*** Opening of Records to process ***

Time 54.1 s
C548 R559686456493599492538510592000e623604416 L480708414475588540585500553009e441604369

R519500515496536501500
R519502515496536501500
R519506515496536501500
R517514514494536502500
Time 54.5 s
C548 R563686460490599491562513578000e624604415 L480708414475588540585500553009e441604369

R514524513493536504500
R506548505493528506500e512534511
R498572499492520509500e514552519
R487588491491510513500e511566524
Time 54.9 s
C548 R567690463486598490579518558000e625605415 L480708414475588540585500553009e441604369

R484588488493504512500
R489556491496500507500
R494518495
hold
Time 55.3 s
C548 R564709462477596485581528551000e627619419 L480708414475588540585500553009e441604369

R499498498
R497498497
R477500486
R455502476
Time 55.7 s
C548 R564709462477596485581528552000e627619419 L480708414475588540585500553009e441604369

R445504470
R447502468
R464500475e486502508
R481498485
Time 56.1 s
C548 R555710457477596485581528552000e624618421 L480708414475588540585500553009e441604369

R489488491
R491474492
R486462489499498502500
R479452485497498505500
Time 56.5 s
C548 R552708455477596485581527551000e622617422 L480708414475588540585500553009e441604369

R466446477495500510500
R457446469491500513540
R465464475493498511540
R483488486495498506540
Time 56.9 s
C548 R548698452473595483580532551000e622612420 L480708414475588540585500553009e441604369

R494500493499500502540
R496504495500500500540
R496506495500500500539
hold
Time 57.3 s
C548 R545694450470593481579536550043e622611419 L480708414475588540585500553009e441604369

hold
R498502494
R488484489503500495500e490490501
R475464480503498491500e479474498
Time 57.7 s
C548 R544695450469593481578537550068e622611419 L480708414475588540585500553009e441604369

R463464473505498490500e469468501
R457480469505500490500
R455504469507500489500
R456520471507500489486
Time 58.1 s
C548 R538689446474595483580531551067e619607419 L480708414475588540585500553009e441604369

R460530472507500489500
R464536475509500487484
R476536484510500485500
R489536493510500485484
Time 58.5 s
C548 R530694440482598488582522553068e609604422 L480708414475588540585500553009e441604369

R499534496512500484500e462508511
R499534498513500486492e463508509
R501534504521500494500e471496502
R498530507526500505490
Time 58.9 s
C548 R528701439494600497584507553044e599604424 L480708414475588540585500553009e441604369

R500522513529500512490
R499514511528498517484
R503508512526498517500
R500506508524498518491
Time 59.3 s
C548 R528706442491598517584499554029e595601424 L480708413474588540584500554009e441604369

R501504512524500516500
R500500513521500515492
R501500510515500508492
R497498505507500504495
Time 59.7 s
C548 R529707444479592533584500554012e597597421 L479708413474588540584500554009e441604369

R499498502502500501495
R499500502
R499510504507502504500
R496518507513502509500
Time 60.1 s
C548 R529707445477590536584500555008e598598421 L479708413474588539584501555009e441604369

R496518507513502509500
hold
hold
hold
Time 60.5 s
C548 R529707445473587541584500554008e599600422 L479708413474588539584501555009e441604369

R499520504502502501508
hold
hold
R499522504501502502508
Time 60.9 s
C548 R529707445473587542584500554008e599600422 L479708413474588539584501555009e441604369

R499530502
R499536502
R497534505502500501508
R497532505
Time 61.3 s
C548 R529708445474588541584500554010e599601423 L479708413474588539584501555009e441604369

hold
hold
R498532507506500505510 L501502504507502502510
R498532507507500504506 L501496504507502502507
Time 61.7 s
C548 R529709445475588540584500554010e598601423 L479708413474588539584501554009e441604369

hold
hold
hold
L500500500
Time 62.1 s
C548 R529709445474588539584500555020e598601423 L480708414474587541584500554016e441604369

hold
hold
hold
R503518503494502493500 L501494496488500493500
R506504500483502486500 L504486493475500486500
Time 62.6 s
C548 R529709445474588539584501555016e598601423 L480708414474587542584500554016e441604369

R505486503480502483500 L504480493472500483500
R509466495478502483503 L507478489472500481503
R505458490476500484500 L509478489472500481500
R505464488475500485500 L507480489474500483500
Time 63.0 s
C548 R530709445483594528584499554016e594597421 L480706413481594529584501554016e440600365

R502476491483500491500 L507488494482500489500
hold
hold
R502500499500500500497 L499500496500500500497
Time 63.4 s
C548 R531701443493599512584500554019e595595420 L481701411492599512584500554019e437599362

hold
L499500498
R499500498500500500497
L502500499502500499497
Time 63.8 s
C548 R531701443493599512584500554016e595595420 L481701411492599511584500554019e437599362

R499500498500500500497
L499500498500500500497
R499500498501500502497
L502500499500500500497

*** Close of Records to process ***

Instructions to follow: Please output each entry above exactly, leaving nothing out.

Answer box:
Time 54.1 s
C548 R559686456493599492538510592000e623604416 L480708414475588540585500553009e441604369

R519500515496536501500
R519502515496536501500
R519506515496536501500
R517514514494536502500
Time 54.5 s
C548 R563686460490599491562513578000e624604415 L480708414475588540585500553009e441604369

R514524513493536504500
R506548505493528506500e512534511
R498572499492520509500e514552519
R487588491491510513500e511566524
Time 54.9 s
C548 R567690463486598490579518558000e625605415 L480708414475588540585500553009e441604369

R484588488493504512500
R489556491496500507500
R494518495
hold
Time 55.3 s
C548 R564709462477596485581528551000e627619419 L480708414475588540585500553009e441604369

R499498498
R497498497
R477500486
R455502476
Time 55.7 s
C548 R564709462477596485581528552000e627619419 L480708414475588540585500553009e441604369

R445504470
R447502468
R464500475e486502508
R481498485
Time 56.1 s
C548 R555710457477596485581528552000e624618421 L480708414475588540585500553009e441604369

R489488491
R491474492
R486462489499498502500
R479452485497498505500
Time 56.5 s
C548 R552708455477596485581527551000e622617422 L480708414475588540585500553009e441604369

R466446477495500510500
R457446469491500513540
R465464475493498511540
R483488486495498506540
Time 56.9 s
C548 R548698452473595483580532551000e622612420 L480708414475588540585500553009e441604369

R494500493499500502540
R496504495500500500540
R496506495500500500539
hold
Time 57.3 s
C548 R545694450470593481579536550043e622611419 L480708414475588540585500553009e441604369

hold
R498502494
R488484489503500495500e490490501
R475464480503498491500e479474498
Time 57.7 s
C548 R544695450469593481578537550068e622611419 L480708414475588540585500553009e441604369

R463464473505498490500e469468501
R457480469505500490500
R455504469507500489500
R456520471507500489486
Time 58.1 s
C548 R538689446474595483580531551067e619607419 L480708414475588540585500553009e441604369

R460530472507500489500
R464536475509500487484
R476536484510500485500
R489536493510500485484
Time 58.5 s
C548 R530694440482598488582522553068e609604422 L480708414475588540585500553009e441604369

R499534496512500484500e462508511
R499534498513500486492e463508509
R501534504521500494500e471496502
R498530507526500505490
Time 58.9 s
C548 R528701439494600497584507553044e599604424 L480708414475588540585500553009e441604369

R500522513529500512490
R499514511528498517484
R503508512526498517500
R500506508524498518491
Time 59.3 s
C548 R528706442491598517584499554029e595601424 L480708413474588540584500554009e441604369

R501504512524500516500
R500500513521500515492
R501500510515500508492
R497498505507500504495
Time 59.7 s
C548 R529707444479592533584500554012e597597421 L479708413474588540584500554009e441604369

R499498502502500501495
R499500502
R499510504507502504500
R496518507513502509500
Time 60.1 s
C548 R529707445477590536584500555008e598598421 L479708413474588539584501555009e441604369

R496518507513502509500
hold
hold
hold
Time 60.5 s
C548 R529707445473587541584500554008e599600422 L479708413474588539584501555009e441604369

R499520504502502501508
hold
hold
R499522504501502502508
Time 60.9 s
C548 R529707445473587542584500554008e599600422 L479708413474588539584501555009e441604369

R499530502
R499536502
R497534505502500501508
R497532505
Time 61.3 s
C548 R529708445474588541584500554010e599601423 L479708413474588539584501555009e441604369

hold
hold
R498532507506500505510 L501502504507502502510
R498532507507500504506 L501496504507502502507
Time 61.7 s
C548 R529709445475588540584500554010e598601423 L479708413474588539584501554009e441604369

hold
hold
hold
L500500500
Time 62.1 s
C548 R529709445474588539584500555020e598601423 L480708414474587541584500554016e441604369

hold
hold
hold
R503518503494502493500 L501494496488500493500
R506504500483502486500 L504486493475500486500
Time 62.6 s
C548 R529709445474588539584501555016e598601423 L480708414474587542584500554016e441604369

R505486503480502483500 L504480493472500483500
R509466495478502483503 L507478489472500481503
R505458490476500484500 L509478489472500481500
R505464488475500485500 L507480489474500483500
Time 63.0 s
C548 R530709445483594528584499554016e594597421 L480706413481594529584501554016e440600365

R502476491483500491500 L507488494482500489500
hold
hold
R502500499500500500497 L499500496500500500497
Time 63.4 s
C548 R531701443493599512584500554019e595595420 L481701411492599512584500554019e437599362

hold
L499500498
R499500498500500500497
L502500499502500499497
Time 63.8 s
C548 R531701443493599512584500554016e595595420 L481701411492599511584500554019e437599362

R499500498500500500497
L499500498500500500497
R499500498501500502497
L502500499500500500497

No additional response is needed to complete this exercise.